Bentomiz Castle is an ancient Moorish fortress built on a hill near the village of Arenas in the province of Málaga. It sits at a height of 711 m, and lies to the northeast of Vélez-Málaga.

The castle site is thought to have been occupied by the Phoenicians, Greeks and Romans, although it is not clear which parts of the ruins date to which period. Roman baths have been found there. The berbers built on the existing structure.
The fortress, then called Munt Mās, was mentioned in the memoirs of Abdallah ibn Buluggin, ruler of the Taifa of Granada in the eleventh century.
He described it as a formidable stronghold.

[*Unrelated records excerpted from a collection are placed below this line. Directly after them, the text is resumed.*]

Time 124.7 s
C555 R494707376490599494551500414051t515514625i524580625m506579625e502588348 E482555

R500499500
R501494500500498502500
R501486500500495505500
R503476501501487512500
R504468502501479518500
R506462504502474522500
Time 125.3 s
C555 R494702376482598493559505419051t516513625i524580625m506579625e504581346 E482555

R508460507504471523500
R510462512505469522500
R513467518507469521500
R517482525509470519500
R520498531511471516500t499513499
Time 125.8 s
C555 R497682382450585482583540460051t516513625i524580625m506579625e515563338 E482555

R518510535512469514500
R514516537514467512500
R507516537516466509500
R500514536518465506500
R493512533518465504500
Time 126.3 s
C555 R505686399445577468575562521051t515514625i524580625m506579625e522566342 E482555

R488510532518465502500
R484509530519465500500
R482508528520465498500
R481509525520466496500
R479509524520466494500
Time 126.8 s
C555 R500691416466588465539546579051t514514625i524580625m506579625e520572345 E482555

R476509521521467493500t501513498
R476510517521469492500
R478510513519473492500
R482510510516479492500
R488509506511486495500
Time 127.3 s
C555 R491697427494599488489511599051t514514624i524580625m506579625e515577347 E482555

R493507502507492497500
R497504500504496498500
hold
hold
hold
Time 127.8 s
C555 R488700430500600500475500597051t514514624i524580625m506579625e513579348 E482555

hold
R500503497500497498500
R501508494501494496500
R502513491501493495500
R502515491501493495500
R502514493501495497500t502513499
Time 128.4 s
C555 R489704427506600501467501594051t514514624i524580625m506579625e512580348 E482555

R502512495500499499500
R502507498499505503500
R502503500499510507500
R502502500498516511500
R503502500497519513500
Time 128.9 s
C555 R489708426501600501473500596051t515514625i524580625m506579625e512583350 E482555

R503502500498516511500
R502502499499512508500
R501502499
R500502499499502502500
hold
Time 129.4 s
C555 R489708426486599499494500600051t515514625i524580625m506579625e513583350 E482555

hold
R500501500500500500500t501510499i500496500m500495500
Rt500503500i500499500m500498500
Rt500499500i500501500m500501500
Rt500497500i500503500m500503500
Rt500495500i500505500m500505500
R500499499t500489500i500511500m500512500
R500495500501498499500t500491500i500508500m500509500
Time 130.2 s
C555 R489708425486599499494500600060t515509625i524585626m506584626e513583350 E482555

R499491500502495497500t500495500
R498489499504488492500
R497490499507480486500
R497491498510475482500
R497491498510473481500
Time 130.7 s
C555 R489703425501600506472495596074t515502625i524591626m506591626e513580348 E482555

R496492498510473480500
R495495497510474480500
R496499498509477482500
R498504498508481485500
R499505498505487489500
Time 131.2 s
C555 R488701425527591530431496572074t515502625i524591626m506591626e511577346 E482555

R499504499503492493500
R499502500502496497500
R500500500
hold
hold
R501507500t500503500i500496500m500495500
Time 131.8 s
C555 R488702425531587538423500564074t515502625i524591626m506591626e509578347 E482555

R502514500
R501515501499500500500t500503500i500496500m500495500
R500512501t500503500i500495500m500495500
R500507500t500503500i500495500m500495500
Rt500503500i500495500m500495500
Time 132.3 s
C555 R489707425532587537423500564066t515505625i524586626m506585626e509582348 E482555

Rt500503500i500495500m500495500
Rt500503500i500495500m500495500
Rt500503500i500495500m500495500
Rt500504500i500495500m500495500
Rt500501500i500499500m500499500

The fortress surrendered to him during a civil war that he fought with his brother Tamim.

When Ferdinand II of Aragon reached the area en route to Vélez-Málaga, in the campaign that culminated in the Siege of Málaga (1487), the Granadan Sultan El Zagal brought a force to oppose them which he stationed around the Bentomiz castle.
The Moors attacked the Christian siege train during the night of 25 April 1487 but were repulsed, and in panic retreated towards Granada.
The castle was taken over by the Catholic Monarchs in 1487 and maintained as a defensive post.
The castle is now ruined, but there are still towers, walls and underground chambers.